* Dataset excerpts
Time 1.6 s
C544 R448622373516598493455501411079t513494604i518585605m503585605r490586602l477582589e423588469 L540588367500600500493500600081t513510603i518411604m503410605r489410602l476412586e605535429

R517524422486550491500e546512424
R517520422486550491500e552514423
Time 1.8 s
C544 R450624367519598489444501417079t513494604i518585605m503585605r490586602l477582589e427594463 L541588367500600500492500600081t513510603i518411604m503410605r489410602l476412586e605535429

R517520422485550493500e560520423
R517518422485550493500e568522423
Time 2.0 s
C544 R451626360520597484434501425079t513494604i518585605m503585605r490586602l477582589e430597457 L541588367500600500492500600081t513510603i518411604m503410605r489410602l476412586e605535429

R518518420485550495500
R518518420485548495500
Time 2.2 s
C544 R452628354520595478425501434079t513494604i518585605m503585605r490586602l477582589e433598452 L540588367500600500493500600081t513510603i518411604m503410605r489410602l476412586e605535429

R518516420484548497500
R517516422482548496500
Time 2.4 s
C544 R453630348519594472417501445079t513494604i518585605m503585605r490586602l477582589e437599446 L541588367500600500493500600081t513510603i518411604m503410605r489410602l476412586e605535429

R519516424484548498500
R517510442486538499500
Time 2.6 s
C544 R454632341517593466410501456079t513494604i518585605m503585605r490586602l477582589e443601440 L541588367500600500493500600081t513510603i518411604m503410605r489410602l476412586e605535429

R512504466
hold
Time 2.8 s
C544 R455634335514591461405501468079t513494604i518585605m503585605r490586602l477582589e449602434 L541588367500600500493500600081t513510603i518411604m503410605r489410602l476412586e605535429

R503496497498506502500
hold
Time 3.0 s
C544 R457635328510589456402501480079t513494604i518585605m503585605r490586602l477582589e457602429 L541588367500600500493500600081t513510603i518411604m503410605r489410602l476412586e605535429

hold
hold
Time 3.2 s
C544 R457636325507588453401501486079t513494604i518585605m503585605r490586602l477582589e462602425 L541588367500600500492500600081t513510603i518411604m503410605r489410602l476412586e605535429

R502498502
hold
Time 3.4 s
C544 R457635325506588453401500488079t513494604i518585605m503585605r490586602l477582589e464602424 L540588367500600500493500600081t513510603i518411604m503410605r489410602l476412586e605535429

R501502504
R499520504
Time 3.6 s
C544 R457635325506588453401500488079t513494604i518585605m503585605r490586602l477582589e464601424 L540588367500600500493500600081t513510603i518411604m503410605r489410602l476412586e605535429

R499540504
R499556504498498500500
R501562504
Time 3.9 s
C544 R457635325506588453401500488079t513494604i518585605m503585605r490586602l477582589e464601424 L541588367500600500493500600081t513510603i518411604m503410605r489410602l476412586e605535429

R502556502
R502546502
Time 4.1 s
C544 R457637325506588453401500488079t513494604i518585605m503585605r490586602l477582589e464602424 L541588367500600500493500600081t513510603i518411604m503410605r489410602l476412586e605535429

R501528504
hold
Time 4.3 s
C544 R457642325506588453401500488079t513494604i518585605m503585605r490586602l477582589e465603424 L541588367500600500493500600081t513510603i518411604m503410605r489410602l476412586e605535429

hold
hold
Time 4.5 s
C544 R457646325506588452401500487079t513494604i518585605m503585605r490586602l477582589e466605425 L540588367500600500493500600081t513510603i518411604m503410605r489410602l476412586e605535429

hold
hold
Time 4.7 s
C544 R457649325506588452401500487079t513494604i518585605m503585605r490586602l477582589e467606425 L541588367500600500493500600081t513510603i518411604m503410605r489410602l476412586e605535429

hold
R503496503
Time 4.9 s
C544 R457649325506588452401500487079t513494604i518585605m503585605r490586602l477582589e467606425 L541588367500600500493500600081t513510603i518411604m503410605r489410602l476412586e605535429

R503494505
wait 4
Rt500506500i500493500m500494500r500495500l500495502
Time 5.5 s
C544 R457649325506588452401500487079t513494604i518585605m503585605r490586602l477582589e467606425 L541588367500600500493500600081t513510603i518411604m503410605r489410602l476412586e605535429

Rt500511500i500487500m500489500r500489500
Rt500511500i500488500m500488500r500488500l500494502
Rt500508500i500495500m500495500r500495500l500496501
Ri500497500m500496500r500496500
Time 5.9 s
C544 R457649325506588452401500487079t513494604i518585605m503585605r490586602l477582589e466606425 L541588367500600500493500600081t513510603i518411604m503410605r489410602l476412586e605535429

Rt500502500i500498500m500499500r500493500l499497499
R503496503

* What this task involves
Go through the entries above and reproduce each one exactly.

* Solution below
Time 1.6 s
C544 R448622373516598493455501411079t513494604i518585605m503585605r490586602l477582589e423588469 L540588367500600500493500600081t513510603i518411604m503410605r489410602l476412586e605535429

R517524422486550491500e546512424
R517520422486550491500e552514423
Time 1.8 s
C544 R450624367519598489444501417079t513494604i518585605m503585605r490586602l477582589e427594463 L541588367500600500492500600081t513510603i518411604m503410605r489410602l476412586e605535429

R517520422485550493500e560520423
R517518422485550493500e568522423
Time 2.0 s
C544 R451626360520597484434501425079t513494604i518585605m503585605r490586602l477582589e430597457 L541588367500600500492500600081t513510603i518411604m503410605r489410602l476412586e605535429

R518518420485550495500
R518518420485548495500
Time 2.2 s
C544 R452628354520595478425501434079t513494604i518585605m503585605r490586602l477582589e433598452 L540588367500600500493500600081t513510603i518411604m503410605r489410602l476412586e605535429

R518516420484548497500
R517516422482548496500
Time 2.4 s
C544 R453630348519594472417501445079t513494604i518585605m503585605r490586602l477582589e437599446 L541588367500600500493500600081t513510603i518411604m503410605r489410602l476412586e605535429

R519516424484548498500
R517510442486538499500
Time 2.6 s
C544 R454632341517593466410501456079t513494604i518585605m503585605r490586602l477582589e443601440 L541588367500600500493500600081t513510603i518411604m503410605r489410602l476412586e605535429

R512504466
hold
Time 2.8 s
C544 R455634335514591461405501468079t513494604i518585605m503585605r490586602l477582589e449602434 L541588367500600500493500600081t513510603i518411604m503410605r489410602l476412586e605535429

R503496497498506502500
hold
Time 3.0 s
C544 R457635328510589456402501480079t513494604i518585605m503585605r490586602l477582589e457602429 L541588367500600500493500600081t513510603i518411604m503410605r489410602l476412586e605535429

hold
hold
Time 3.2 s
C544 R457636325507588453401501486079t513494604i518585605m503585605r490586602l477582589e462602425 L541588367500600500492500600081t513510603i518411604m503410605r489410602l476412586e605535429

R502498502
hold
Time 3.4 s
C544 R457635325506588453401500488079t513494604i518585605m503585605r490586602l477582589e464602424 L540588367500600500493500600081t513510603i518411604m503410605r489410602l476412586e605535429

R501502504
R499520504
Time 3.6 s
C544 R457635325506588453401500488079t513494604i518585605m503585605r490586602l477582589e464601424 L540588367500600500493500600081t513510603i518411604m503410605r489410602l476412586e605535429

R499540504
R499556504498498500500
R501562504
Time 3.9 s
C544 R457635325506588453401500488079t513494604i518585605m503585605r490586602l477582589e464601424 L541588367500600500493500600081t513510603i518411604m503410605r489410602l476412586e605535429

R502556502
R502546502
Time 4.1 s
C544 R457637325506588453401500488079t513494604i518585605m503585605r490586602l477582589e464602424 L541588367500600500493500600081t513510603i518411604m503410605r489410602l476412586e605535429

R501528504
hold
Time 4.3 s
C544 R457642325506588453401500488079t513494604i518585605m503585605r490586602l477582589e465603424 L541588367500600500493500600081t513510603i518411604m503410605r489410602l476412586e605535429

hold
hold
Time 4.5 s
C544 R457646325506588452401500487079t513494604i518585605m503585605r490586602l477582589e466605425 L540588367500600500493500600081t513510603i518411604m503410605r489410602l476412586e605535429

hold
hold
Time 4.7 s
C544 R457649325506588452401500487079t513494604i518585605m503585605r490586602l477582589e467606425 L541588367500600500493500600081t513510603i518411604m503410605r489410602l476412586e605535429

hold
R503496503
Time 4.9 s
C544 R457649325506588452401500487079t513494604i518585605m503585605r490586602l477582589e467606425 L541588367500600500493500600081t513510603i518411604m503410605r489410602l476412586e605535429

R503494505
wait 4
Rt500506500i500493500m500494500r500495500l500495502
Time 5.5 s
C544 R457649325506588452401500487079t513494604i518585605m503585605r490586602l477582589e467606425 L541588367500600500493500600081t513510603i518411604m503410605r489410602l476412586e605535429

Rt500511500i500487500m500489500r500489500
Rt500511500i500488500m500488500r500488500l500494502
Rt500508500i500495500m500495500r500495500l500496501
Ri500497500m500496500r500496500
Time 5.9 s
C544 R457649325506588452401500487079t513494604i518585605m503585605r490586602l477582589e466606425 L541588367500600500493500600081t513510603i518411604m503410605r489410602l476412586e605535429

Rt500502500i500498500m500499500r500493500l499497499
R503496503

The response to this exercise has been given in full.